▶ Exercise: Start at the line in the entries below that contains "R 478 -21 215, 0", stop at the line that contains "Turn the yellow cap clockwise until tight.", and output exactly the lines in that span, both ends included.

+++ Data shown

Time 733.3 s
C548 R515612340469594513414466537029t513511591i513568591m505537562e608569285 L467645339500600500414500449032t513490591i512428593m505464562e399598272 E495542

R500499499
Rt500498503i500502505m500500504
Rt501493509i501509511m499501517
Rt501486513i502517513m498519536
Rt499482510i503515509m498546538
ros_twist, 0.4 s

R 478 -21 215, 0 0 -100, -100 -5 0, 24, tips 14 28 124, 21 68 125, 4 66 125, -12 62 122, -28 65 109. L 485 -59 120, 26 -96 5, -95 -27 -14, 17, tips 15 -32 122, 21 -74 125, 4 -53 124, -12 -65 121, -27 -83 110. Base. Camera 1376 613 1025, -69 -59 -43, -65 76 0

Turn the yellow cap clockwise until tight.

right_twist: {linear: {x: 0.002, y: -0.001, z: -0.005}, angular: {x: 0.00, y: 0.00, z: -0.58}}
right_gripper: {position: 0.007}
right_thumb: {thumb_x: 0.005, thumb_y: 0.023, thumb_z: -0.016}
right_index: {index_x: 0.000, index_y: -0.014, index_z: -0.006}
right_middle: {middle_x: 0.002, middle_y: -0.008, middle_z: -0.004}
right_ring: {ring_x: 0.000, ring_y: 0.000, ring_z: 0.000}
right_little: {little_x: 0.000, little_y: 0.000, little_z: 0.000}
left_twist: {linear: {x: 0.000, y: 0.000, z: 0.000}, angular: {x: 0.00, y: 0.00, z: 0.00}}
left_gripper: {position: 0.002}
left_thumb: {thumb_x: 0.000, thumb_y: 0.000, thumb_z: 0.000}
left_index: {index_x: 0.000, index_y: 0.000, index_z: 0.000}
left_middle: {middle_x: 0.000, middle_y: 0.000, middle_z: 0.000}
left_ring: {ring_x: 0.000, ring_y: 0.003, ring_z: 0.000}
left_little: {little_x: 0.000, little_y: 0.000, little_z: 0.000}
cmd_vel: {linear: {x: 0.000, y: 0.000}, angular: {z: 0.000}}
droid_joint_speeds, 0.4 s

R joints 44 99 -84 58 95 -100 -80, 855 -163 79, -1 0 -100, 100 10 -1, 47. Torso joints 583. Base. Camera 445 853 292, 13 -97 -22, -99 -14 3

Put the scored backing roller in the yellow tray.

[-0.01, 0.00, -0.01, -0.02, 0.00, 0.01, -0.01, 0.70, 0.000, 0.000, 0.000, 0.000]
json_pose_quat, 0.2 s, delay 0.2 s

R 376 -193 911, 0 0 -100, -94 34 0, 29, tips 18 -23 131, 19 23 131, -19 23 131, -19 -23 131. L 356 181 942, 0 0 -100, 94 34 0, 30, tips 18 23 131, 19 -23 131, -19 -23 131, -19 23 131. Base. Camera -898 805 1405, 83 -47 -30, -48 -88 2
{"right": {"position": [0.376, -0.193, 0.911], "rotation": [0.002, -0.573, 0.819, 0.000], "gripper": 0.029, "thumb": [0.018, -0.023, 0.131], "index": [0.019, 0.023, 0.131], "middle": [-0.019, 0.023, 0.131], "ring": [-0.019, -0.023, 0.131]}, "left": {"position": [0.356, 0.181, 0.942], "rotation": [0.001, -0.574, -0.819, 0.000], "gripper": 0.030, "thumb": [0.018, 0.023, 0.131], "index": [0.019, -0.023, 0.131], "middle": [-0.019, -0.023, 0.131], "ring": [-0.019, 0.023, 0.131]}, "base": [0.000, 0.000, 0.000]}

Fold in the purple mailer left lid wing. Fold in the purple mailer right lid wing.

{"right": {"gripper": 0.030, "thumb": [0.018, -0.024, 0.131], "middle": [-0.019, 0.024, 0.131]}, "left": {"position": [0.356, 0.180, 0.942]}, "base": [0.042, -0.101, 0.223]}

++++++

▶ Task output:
R 478 -21 215, 0 0 -100, -100 -5 0, 24, tips 14 28 124, 21 68 125, 4 66 125, -12 62 122, -28 65 109. L 485 -59 120, 26 -96 5, -95 -27 -14, 17, tips 15 -32 122, 21 -74 125, 4 -53 124, -12 -65 121, -27 -83 110. Base. Camera 1376 613 1025, -69 -59 -43, -65 76 0

Turn the yellow cap clockwise until tight.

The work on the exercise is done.